Brad Lamb: Houses will rise more vis-à-vis condos because you cannot add a single house in the city of Toronto. You can build a few townhouses here and there. So you’ll see house prices rise more than condo prices, except in pockets like perhaps Yorkville because we can add more stock to condominiums for a while, but you can’t add any more houses in Rosedale. It’s fixed. If you want to buy a house in Rosedale, there are more people that want them now than 10 years ago, and 10 from now, there are going to be more people who want them than today.

Mathew Rosenblatt: The proximity to the core will also, in part, be relative to how fast the prices will go up over time.

Paul Miklas: Picture a nucleus and then draw rings around it. The closer you are to the nucleus, the more it’s going to cost you. The further you get away, it’s more travel time and it’s less money.

Elise Kalles: The Annex has gone up more than any area.

Brad Lamb: It’s sort of affordable. It’s not multi-million dollars. You can buy a house there for a million something, and it’s right downtown.

Elise Kalles: It’s like being near Fifth Avenue, but not being right on it.

POST: Fast-forward a few months —where is the market a year from now?

Brad Lamb: I think we’re going to be in a similar position to what we are now. It still probably will be considered a seller’s market, but I think it will be a more balanced market. Prices will rise slightly overall, volumes will probably drop, new condo sales will be down — probably 14,000 units in 2013 — and I bet you we do less than 80,000 in resales from 85,000.

POST: Will condo prices rise as well?

Brad Lamb: I don’t think condo prices will rise. They may fall slightly, but we’re at $600 a foot. I think that’s where we should be for right now for the market. You can still buy a small condo, put 25 per cent down and rent it and make positive cash flow, so that kind of protects the price at $600 a square foot. I don’t think we’ll see a big increase from there this year, but long-term, prices are going up in Toronto.

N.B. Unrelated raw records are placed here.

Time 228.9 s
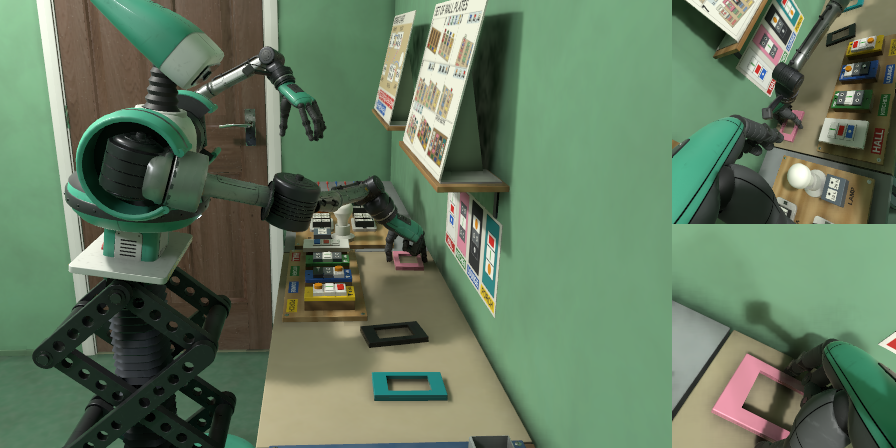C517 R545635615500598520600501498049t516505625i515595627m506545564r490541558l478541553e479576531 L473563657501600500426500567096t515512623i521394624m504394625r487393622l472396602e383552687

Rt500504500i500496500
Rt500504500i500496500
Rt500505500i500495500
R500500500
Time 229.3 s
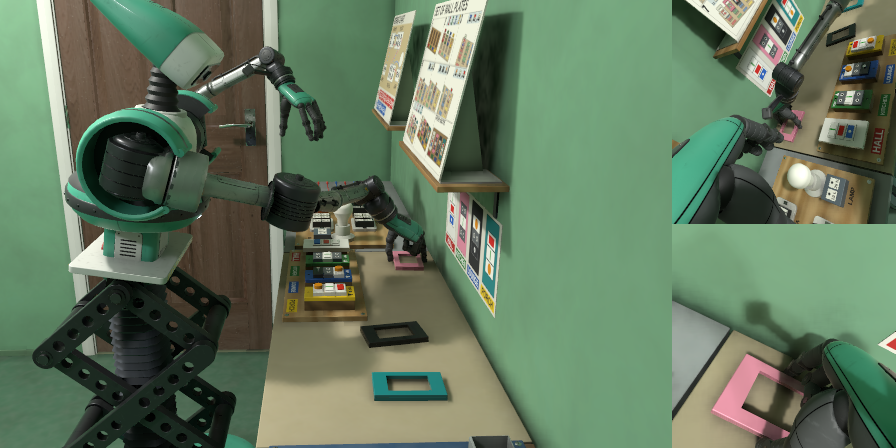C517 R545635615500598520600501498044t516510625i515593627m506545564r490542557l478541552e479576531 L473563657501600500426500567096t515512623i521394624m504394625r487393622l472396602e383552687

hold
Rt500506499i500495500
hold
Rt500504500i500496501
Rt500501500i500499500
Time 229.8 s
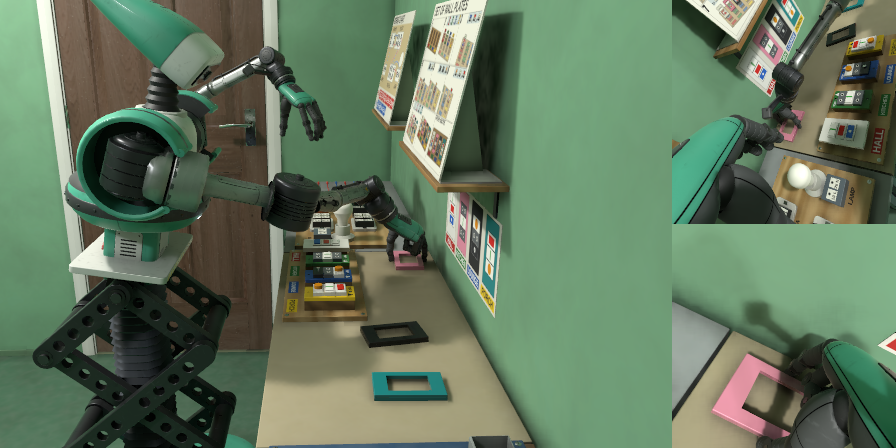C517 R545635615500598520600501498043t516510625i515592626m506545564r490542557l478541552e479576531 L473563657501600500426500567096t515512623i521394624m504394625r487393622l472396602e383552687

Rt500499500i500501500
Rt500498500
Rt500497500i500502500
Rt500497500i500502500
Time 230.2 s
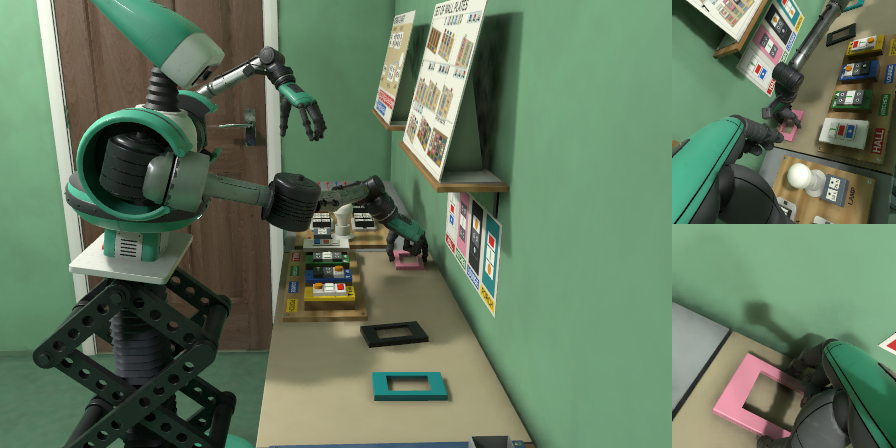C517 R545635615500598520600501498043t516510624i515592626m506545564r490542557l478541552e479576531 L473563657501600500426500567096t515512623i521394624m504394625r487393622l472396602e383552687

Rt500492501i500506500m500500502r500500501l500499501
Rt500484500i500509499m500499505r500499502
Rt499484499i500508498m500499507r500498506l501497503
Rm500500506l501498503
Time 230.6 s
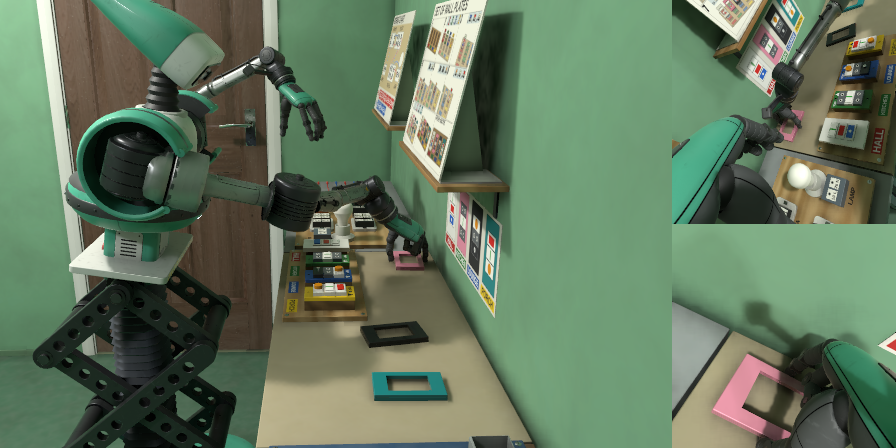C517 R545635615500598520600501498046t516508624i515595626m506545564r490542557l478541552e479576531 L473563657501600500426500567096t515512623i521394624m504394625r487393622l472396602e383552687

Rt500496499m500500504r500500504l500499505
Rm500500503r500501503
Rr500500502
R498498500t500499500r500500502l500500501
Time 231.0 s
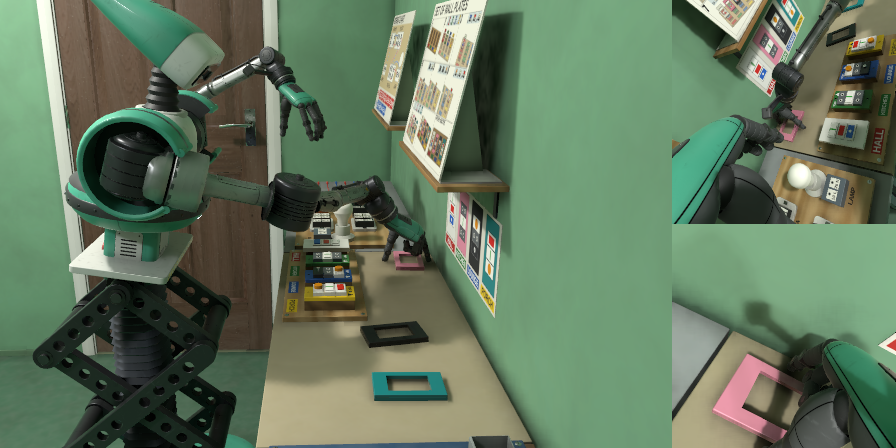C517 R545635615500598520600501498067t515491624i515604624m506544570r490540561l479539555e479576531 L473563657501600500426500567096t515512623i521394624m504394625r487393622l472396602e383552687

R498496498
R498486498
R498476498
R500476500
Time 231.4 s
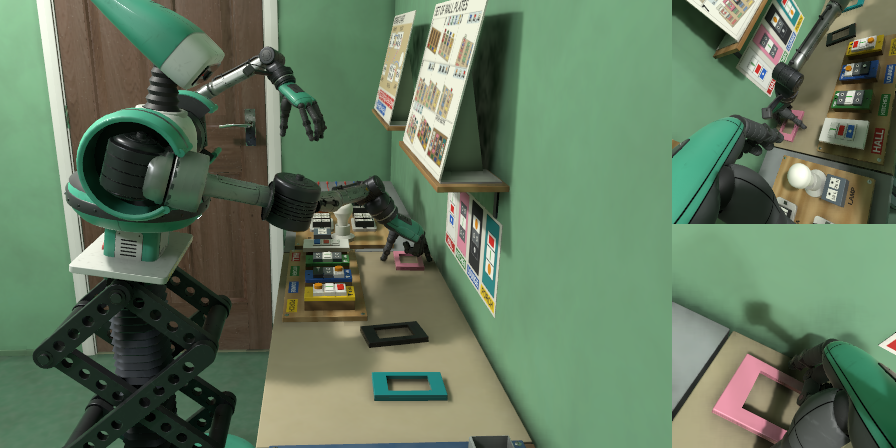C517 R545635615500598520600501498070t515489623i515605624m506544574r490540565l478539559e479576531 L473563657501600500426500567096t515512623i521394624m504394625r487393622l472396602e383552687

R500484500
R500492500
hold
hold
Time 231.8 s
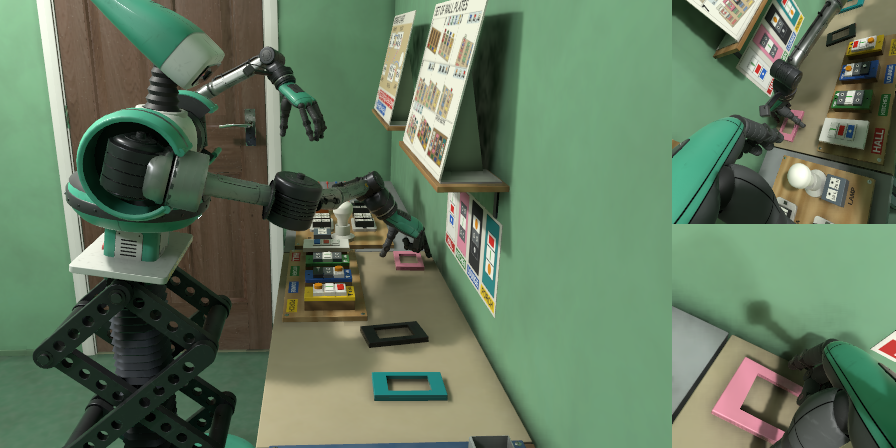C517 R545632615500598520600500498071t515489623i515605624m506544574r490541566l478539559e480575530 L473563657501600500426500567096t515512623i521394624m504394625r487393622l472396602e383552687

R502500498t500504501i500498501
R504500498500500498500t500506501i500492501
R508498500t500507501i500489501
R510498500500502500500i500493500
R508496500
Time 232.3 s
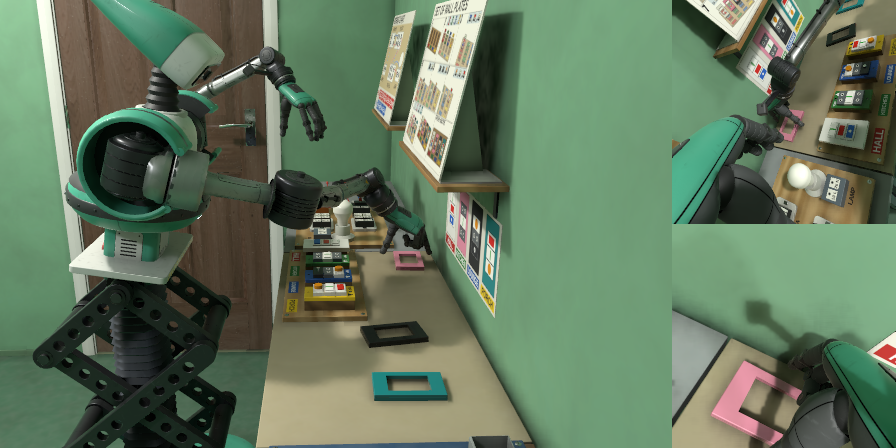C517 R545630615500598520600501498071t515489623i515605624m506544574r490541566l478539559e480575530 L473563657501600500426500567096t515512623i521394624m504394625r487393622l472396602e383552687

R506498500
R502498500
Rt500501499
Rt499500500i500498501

Barry Cohen: I generally agree with Brad. I think that this year will be much like last year. I think it will be just as hot in the spring market, and I think it will level off in the fall market, and I don’t think that the condos will be as big a story as they have been in the past year, and the rates will stay low.

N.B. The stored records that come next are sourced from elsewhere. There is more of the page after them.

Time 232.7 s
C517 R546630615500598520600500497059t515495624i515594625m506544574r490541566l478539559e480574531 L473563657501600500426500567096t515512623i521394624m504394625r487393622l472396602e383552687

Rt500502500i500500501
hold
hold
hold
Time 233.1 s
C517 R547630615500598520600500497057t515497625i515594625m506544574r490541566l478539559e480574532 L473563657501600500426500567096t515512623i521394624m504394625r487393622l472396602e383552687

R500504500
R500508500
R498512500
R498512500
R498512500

Harry Stinson: I think the story is going to be that there isn’t a massive collapse of the condo market: that it sort of stabilized and sales went down, but that it wasn’t the end of the world and people weren’t bailing out and there were thousands of listings out there, and that they continue to be rented and people are sitting on them.

Paul Miklas: I think it’s going to be a steady ship, the waters are good, smooth sailing. Maybe a one per cent gain, possibly two per cent on the homes side and on the condo side, I agree with Brad. I actually think it will just be a flat line. I don’t think there will be any gains, any losses on that side.

Mathew Rosenblatt: Flat or slight increase on housing, and new condominium sales I think will be way down just because I think there will be way less product. I think that the downtown condo market overall will be down slightly, but not anything material.

Garth Turner: There’s little doubt 2013 will be a year of transition for Toronto real estate. The media will still be pumped on the occasional multiple-bid story and in denial over changing conditions, and that may mask things for many people. But the truth is, new housing starts, condo projects, building permits and investor confidence are all on the wane. Economic growth will be tepid and unemployment creeping higher. In other words, the conditions are ripe for a weaker market in the spring of 2014 than now. We should expect lower average prices, flat-lined sales and the cancellation of scores of new residential towers.